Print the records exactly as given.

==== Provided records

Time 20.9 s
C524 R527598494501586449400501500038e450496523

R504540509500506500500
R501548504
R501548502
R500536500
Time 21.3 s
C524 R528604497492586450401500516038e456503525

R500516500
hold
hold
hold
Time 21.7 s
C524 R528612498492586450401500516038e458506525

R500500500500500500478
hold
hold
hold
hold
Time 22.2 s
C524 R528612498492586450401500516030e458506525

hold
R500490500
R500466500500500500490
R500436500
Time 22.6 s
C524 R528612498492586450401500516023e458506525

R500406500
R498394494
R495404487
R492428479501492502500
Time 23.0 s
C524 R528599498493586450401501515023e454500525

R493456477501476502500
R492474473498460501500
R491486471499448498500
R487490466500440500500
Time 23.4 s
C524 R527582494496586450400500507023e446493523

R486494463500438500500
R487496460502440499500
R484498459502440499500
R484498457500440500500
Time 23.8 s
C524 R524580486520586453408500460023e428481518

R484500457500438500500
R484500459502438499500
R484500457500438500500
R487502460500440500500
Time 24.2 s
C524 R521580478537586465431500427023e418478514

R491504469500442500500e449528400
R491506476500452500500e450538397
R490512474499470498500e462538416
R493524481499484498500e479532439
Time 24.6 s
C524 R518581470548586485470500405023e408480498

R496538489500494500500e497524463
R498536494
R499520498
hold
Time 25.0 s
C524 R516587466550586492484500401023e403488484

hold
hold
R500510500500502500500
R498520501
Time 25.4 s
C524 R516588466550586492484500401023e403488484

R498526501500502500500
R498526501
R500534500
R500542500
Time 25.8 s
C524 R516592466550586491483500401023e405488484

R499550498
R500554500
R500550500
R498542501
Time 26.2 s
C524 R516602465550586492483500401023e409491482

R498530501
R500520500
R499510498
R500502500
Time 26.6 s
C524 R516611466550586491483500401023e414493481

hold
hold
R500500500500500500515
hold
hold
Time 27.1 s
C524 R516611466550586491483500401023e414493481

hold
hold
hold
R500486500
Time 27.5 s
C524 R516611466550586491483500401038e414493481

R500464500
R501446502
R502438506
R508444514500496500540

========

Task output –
Time 20.9 s
C524 R527598494501586449400501500038e450496523

R504540509500506500500
R501548504
R501548502
R500536500
Time 21.3 s
C524 R528604497492586450401500516038e456503525

R500516500
hold
hold
hold
Time 21.7 s
C524 R528612498492586450401500516038e458506525

R500500500500500500478
hold
hold
hold
hold
Time 22.2 s
C524 R528612498492586450401500516030e458506525

hold
R500490500
R500466500500500500490
R500436500
Time 22.6 s
C524 R528612498492586450401500516023e458506525

R500406500
R498394494
R495404487
R492428479501492502500
Time 23.0 s
C524 R528599498493586450401501515023e454500525

R493456477501476502500
R492474473498460501500
R491486471499448498500
R487490466500440500500
Time 23.4 s
C524 R527582494496586450400500507023e446493523

R486494463500438500500
R487496460502440499500
R484498459502440499500
R484498457500440500500
Time 23.8 s
C524 R524580486520586453408500460023e428481518

R484500457500438500500
R484500459502438499500
R484500457500438500500
R487502460500440500500
Time 24.2 s
C524 R521580478537586465431500427023e418478514

R491504469500442500500e449528400
R491506476500452500500e450538397
R490512474499470498500e462538416
R493524481499484498500e479532439
Time 24.6 s
C524 R518581470548586485470500405023e408480498

R496538489500494500500e497524463
R498536494
R499520498
hold
Time 25.0 s
C524 R516587466550586492484500401023e403488484

hold
hold
R500510500500502500500
R498520501
Time 25.4 s
C524 R516588466550586492484500401023e403488484

R498526501500502500500
R498526501
R500534500
R500542500
Time 25.8 s
C524 R516592466550586491483500401023e405488484

R499550498
R500554500
R500550500
R498542501
Time 26.2 s
C524 R516602465550586492483500401023e409491482

R498530501
R500520500
R499510498
R500502500
Time 26.6 s
C524 R516611466550586491483500401023e414493481

hold
hold
R500500500500500500515
hold
hold
Time 27.1 s
C524 R516611466550586491483500401023e414493481

hold
hold
hold
R500486500
Time 27.5 s
C524 R516611466550586491483500401038e414493481

R500464500
R501446502
R502438506
R508444514500496500540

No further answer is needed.